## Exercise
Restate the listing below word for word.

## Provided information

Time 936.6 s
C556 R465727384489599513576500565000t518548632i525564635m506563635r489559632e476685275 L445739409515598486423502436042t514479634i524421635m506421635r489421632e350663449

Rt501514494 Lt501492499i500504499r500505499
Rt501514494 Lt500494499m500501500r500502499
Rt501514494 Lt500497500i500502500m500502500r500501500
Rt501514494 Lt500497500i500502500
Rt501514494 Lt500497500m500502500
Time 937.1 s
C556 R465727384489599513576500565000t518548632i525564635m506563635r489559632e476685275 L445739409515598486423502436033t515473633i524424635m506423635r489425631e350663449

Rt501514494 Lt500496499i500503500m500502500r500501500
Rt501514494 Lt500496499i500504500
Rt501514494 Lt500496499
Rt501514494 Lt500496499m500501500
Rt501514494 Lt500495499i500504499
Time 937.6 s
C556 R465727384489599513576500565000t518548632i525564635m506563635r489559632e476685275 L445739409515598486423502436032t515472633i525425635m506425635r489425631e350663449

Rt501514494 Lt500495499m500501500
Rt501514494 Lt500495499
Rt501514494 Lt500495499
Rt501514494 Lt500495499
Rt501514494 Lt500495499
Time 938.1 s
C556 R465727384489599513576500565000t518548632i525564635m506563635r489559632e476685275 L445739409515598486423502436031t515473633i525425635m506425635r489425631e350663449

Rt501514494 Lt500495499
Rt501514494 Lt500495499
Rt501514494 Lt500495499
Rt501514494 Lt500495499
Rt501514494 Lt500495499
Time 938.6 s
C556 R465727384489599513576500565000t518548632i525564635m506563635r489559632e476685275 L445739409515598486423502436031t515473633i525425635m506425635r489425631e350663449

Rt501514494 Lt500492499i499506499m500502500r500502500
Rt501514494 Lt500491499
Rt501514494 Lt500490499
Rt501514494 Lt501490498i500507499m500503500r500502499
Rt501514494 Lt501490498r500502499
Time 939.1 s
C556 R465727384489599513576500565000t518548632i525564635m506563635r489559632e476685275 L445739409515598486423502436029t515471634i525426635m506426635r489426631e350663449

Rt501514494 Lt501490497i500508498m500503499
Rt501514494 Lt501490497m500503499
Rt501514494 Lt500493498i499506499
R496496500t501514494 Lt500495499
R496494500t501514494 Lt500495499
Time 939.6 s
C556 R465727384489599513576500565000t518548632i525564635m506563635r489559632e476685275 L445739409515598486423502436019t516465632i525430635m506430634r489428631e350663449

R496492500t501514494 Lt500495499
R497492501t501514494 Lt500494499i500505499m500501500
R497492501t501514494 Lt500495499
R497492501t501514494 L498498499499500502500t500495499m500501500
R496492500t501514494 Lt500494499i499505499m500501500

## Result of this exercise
Time 936.6 s
C556 R465727384489599513576500565000t518548632i525564635m506563635r489559632e476685275 L445739409515598486423502436042t514479634i524421635m506421635r489421632e350663449

Rt501514494 Lt501492499i500504499r500505499
Rt501514494 Lt500494499m500501500r500502499
Rt501514494 Lt500497500i500502500m500502500r500501500
Rt501514494 Lt500497500i500502500
Rt501514494 Lt500497500m500502500
Time 937.1 s
C556 R465727384489599513576500565000t518548632i525564635m506563635r489559632e476685275 L445739409515598486423502436033t515473633i524424635m506423635r489425631e350663449

Rt501514494 Lt500496499i500503500m500502500r500501500
Rt501514494 Lt500496499i500504500
Rt501514494 Lt500496499
Rt501514494 Lt500496499m500501500
Rt501514494 Lt500495499i500504499
Time 937.6 s
C556 R465727384489599513576500565000t518548632i525564635m506563635r489559632e476685275 L445739409515598486423502436032t515472633i525425635m506425635r489425631e350663449

Rt501514494 Lt500495499m500501500
Rt501514494 Lt500495499
Rt501514494 Lt500495499
Rt501514494 Lt500495499
Rt501514494 Lt500495499
Time 938.1 s
C556 R465727384489599513576500565000t518548632i525564635m506563635r489559632e476685275 L445739409515598486423502436031t515473633i525425635m506425635r489425631e350663449

Rt501514494 Lt500495499
Rt501514494 Lt500495499
Rt501514494 Lt500495499
Rt501514494 Lt500495499
Rt501514494 Lt500495499
Time 938.6 s
C556 R465727384489599513576500565000t518548632i525564635m506563635r489559632e476685275 L445739409515598486423502436031t515473633i525425635m506425635r489425631e350663449

Rt501514494 Lt500492499i499506499m500502500r500502500
Rt501514494 Lt500491499
Rt501514494 Lt500490499
Rt501514494 Lt501490498i500507499m500503500r500502499
Rt501514494 Lt501490498r500502499
Time 939.1 s
C556 R465727384489599513576500565000t518548632i525564635m506563635r489559632e476685275 L445739409515598486423502436029t515471634i525426635m506426635r489426631e350663449

Rt501514494 Lt501490497i500508498m500503499
Rt501514494 Lt501490497m500503499
Rt501514494 Lt500493498i499506499
R496496500t501514494 Lt500495499
R496494500t501514494 Lt500495499
Time 939.6 s
C556 R465727384489599513576500565000t518548632i525564635m506563635r489559632e476685275 L445739409515598486423502436019t516465632i525430635m506430634r489428631e350663449

R496492500t501514494 Lt500495499
R497492501t501514494 Lt500494499i500505499m500501500
R497492501t501514494 Lt500495499
R497492501t501514494 L498498499499500502500t500495499m500501500
R496492500t501514494 Lt500494499i499505499m500501500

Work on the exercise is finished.